Positional note
I am a white, German, able-bodied cis-woman doing a PhD at a university in the South of Europe with the experience of growing up in a working-class milieu. In my work, I commit to the study of visual cultural, critical historiography in education and post-colonial, decolonial and feminist theory. I am particularly invested in images and imaginaries of 'nature' and the ways they are producing a hegemonic relations with the world and its beings.
The image I have chosen from Staub’s picture book series A instrucção da creança represents the more-than-human world through drawings of insects as common to the natural history of the 18th and 19th centuries. Visual parameters figured strongly as tools to identify the taxonomy of plants in the project of natural history based on the Linnean system (Pratt, 1992, p. 25). The overall acclaimed mission statement was: “making order out of chaos” (Pratt, 1992, p. 25).
The insects are depicted either in top-down or lateral perspectives. The isolated visual elements are composed in a bright juxtaposition, side by side, each on their own. The clear delineation of each entity against the backdrop of the blank page and the distance between each entity allows for a gaze that can differentiate one from the other. My gaze gets stuck on the page, I wander from butterfly to butterfly (that is all they are to me at that moment).

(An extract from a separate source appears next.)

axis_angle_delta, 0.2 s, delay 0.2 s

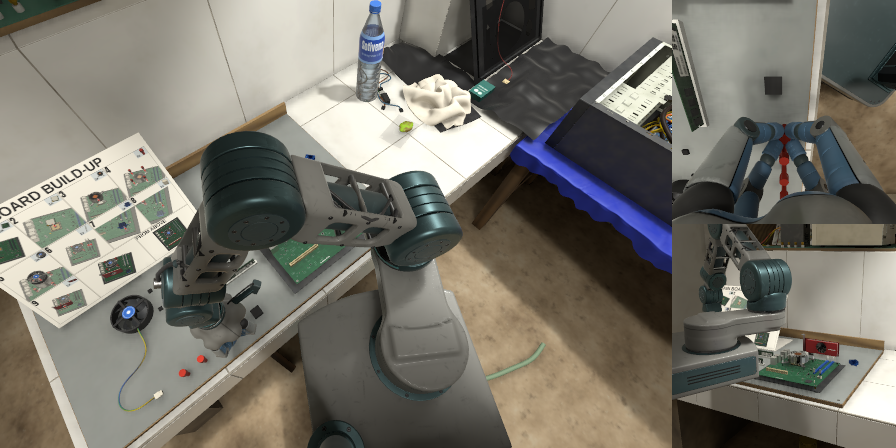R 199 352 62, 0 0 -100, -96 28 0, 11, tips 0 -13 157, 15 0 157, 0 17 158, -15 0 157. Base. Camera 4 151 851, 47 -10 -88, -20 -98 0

When my eyes find another critter immobilized in white space, my gaze becomes pointy. It is an identifying gaze that makes distinctions and comparisons possible; the comparing gaze was crucial to the classification of plants and producing the idea of an ordered world through natural history (Chakkalakal, 2014, p. 126). This visual convention and standardization placed animals and plants on an empty page almost as if objects in a cabinet drawer (Bleichmar, 2007, p. 180). It is not only a displacement of ‘nature’ but a decontextualization (Bleichmar, 2007, p. 180). Just like the cabinet, the blank page is also an exhibition mechanism; one that displaces and renders irrelevant both local specificities and the relationality that vibrates in the more-than-human world.